Killian chuckled, charmed. This was going to be the most fun he’d had in a while.
“I suppose it won’t matter anyway,” he sighed. “Not with you knocking on death’s door.”
Pan licked his lips. A challenge at last!
“Oh really?”
“Yes,” Killian said. “You see m’boy, I’ve been sent by someone who really wants you dead.”
“You’ll have to be a bit more specific,” Pan winked.
“No one you’ll need to worry about,” Killian alluded. “Just know that you’ve caused enough trouble that it warrants a very clean—and if you behave yourself—a very quick one.”
Pan scoffed. “If I’m scheduled to die, know that I’ll make my last days your worst,”
Killian seemed unphased by Pan’s threat, and while Pan wasn’t yet worried about it, it did make his gut turn just enough to be noticed.
Then, Killian laughed, and tapped his fingers on the back of the chair.
“You know, you actually gained our attention after that boy with the scar inquired Henry Jekyll’s files,”
Ice…the blood can’t move.
“Oh…I can’t quite remember his name…”
You have to keep count of the spasms…you have to know where the blood is going…
“That’s his benefit I suppose,” Killian smirked, watching as the blood drained from his face.
Felix…oh Felix I’m sorry…
“After all, it’d be a shame if that poor boy succumbed to one of his little fits in the privacy of his own home one afternoon…”
Pan bolted against the restraints, blood raging and teeth desperate to break skin.
“You fucking go near him I’ll kill you!”
Killian grabbed Pan by the jaw and forced him into the wall, pressing his knee into his stomach.
“I’d love to see you try,” Killian husked, his ice blues evenly hitting Pan’s forest greens. “I’d love to see you help any of them.
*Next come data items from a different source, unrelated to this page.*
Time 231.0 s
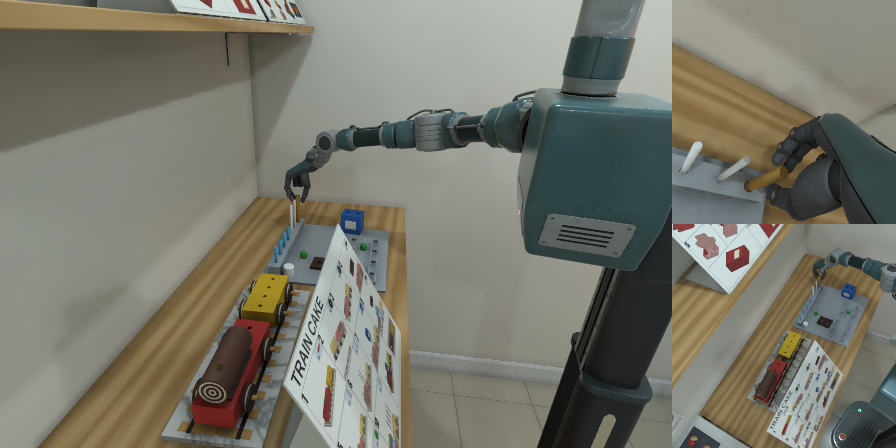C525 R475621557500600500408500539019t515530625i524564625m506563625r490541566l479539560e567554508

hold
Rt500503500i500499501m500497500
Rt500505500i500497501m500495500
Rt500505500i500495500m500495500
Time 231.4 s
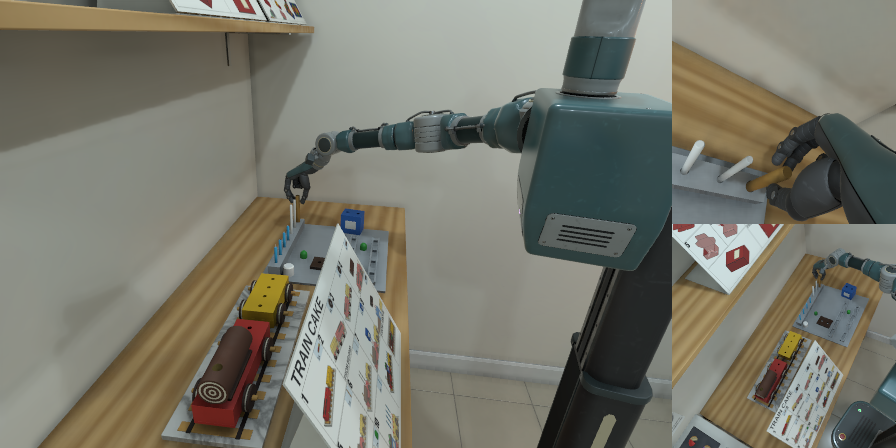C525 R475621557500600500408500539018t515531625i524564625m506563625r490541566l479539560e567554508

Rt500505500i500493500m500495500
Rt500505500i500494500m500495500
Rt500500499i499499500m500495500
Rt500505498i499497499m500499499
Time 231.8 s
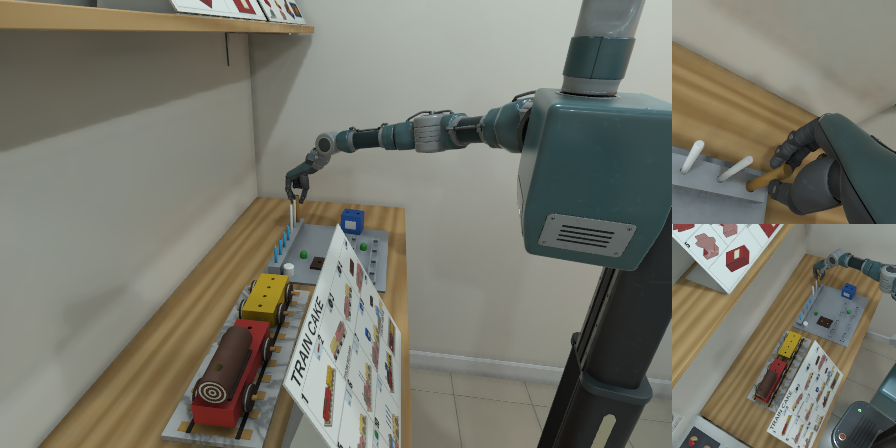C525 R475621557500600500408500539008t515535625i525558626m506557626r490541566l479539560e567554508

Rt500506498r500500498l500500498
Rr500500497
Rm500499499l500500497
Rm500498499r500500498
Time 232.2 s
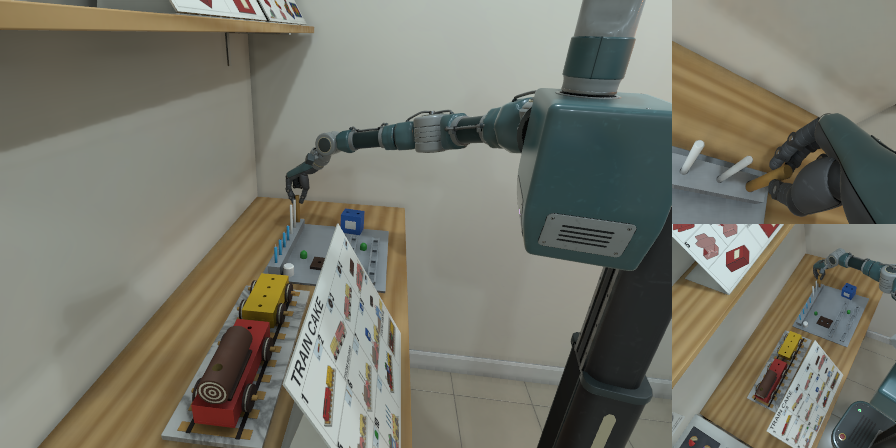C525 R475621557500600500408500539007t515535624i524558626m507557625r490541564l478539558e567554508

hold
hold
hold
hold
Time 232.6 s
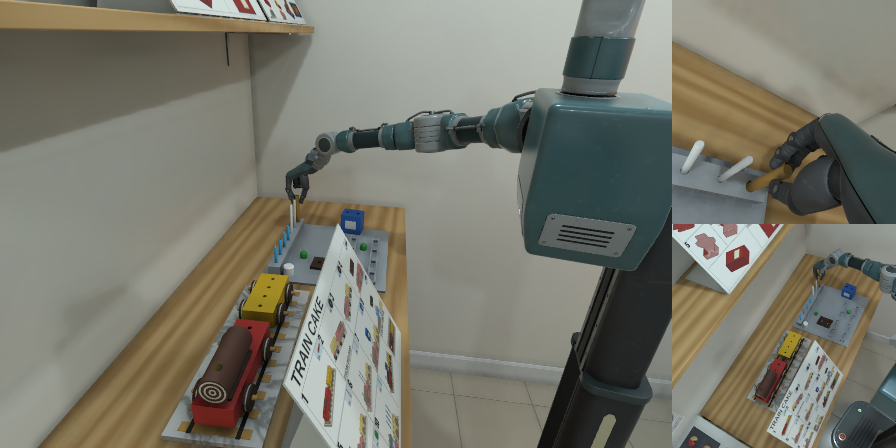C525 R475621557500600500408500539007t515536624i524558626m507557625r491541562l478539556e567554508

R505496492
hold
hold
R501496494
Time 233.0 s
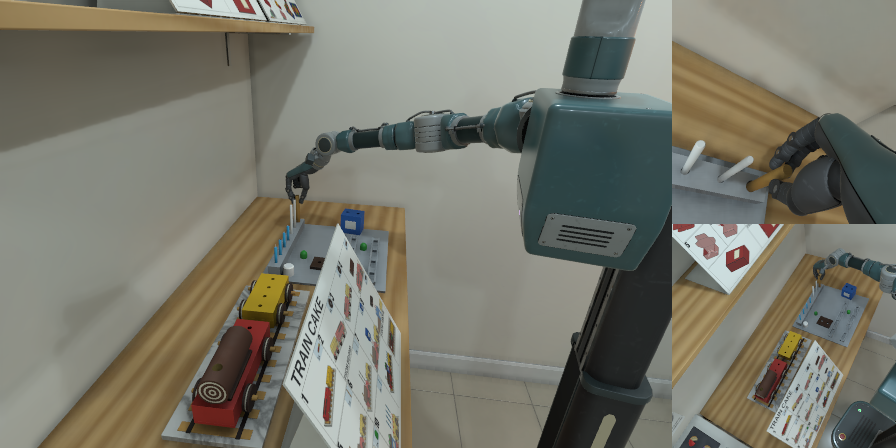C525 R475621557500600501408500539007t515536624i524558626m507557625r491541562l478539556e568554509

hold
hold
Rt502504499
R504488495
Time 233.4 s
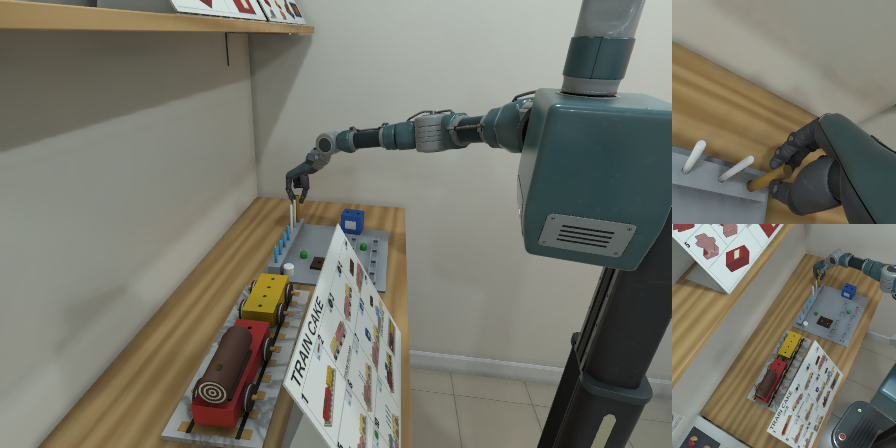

Him, that pixie of a girl who hates you more than life itself…” his grin widened. “And that pretty blonde distraction you brought into this whole bloody mess.”
“Wendy…” the word left his lips before could stop it.
He didn’t know how to protect her the way he did the others.
“Such a pretty name,” Killian gloated. “Such a pretty girl at that. And she’s so desperate to find you, even after to abandoned her on a dangerous dance floor,”
Pan glared at him. “You bitch,”
Killian released him and made his way to the door.
“I’ll take no pleasure from killing her, m’boy,” Killian said, surprisingly quite truthfully. “However, this is as much to do with her as it does with you.”
Pan dug his nails into the cloth binding his wrists, trying desperately to stare a whole through Killian’s heart.
“How quick or how slowly she goes depends on what you can do for me within the next few days,”
Pan winced.
“Goodnight,” Killian winked, turning off the light and enclosing Pan in a blanket of darkness.